実は、最初西日本新聞のために平成の詩を書いたとき、とんでもない間違いをおかしてしまった。行数と段落数を勘違い(!)して、指定された分量の三倍ほど書いてしまったのだ。書き上げる直前に気がついて、青くなった。駄目だろうとは思いつつ、暗澹たる気持ちで最後の数行を書き上げて、担当のデスクに事情を話したら、案の定「絶対無理」という返事。

仕方なく一から書き直したのが、前篇で紹介した「平成を脱ぎ捨てて」である。最初の長過ぎる作品は「平成の父子」というタイトルだった。昭和天皇が「ご崩御」されて、平成が始まった瞬間に福岡市の実家を出発した父と僕が、その後30年かけて、家の下にある「焼肉ウェスト土井店」まで歩いてゆくという話。実際僕が帰国するたびに、父はそこへ僕を連れてゆくのだ。
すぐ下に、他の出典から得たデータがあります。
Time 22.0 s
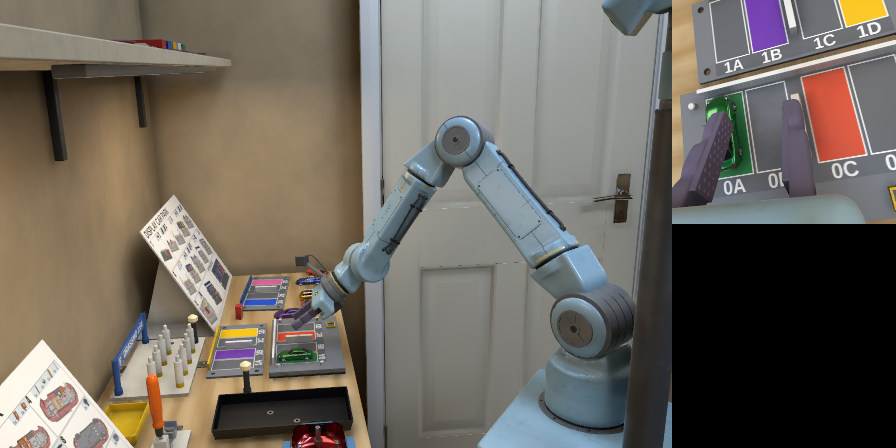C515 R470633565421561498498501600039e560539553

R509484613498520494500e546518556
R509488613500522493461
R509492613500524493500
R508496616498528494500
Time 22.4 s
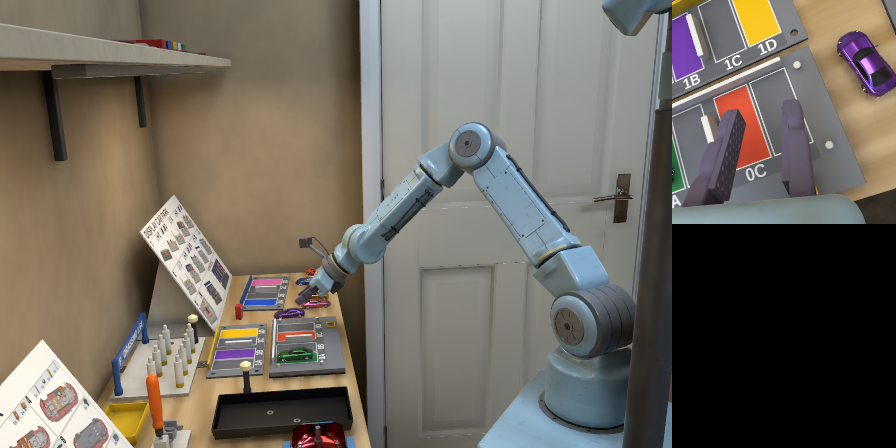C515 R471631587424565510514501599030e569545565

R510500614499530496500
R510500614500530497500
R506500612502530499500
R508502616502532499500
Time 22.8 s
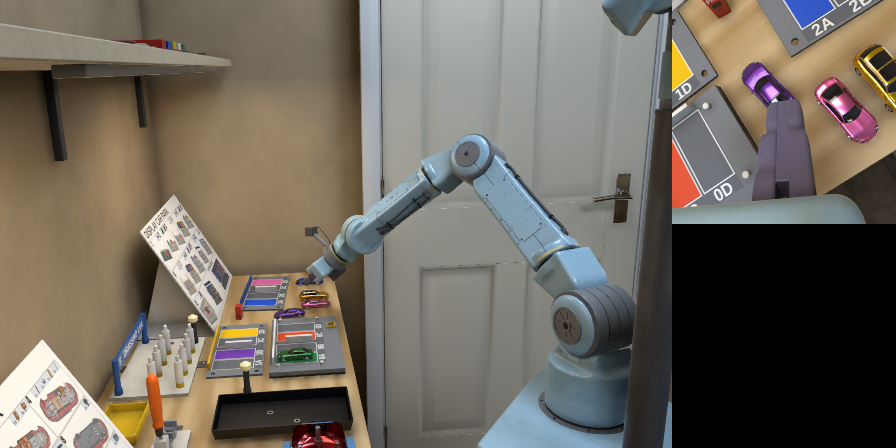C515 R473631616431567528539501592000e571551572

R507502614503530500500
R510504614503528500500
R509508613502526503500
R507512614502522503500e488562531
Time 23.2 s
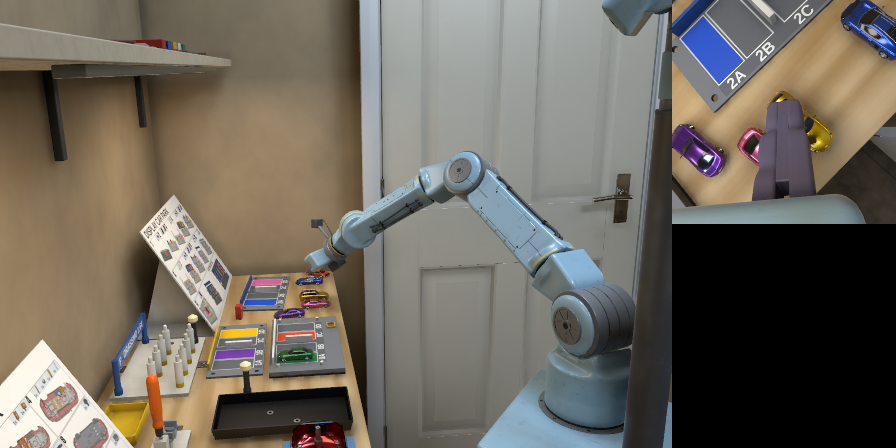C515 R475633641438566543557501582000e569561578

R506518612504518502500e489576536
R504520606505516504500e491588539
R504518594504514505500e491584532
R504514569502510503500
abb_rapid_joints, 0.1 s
自分でも好きな作品に仕上がったと思うし、なによりも活字になったところを父に見せてやりたかった。あの焼肉屋が詩になって、日本全国に配られたと知ったら、さぞや驚くことだろう。

そこで図々しくも雑誌「ユリイカ」に持ち込んだところ、ぎりぎり4月号の締切に間に合って、このたび晴れて掲載の運びとなった。3月28日の発売だそうだから、いまちょうど書店に並んでいるはずである。機会があればぜひ手に取ってごらんください。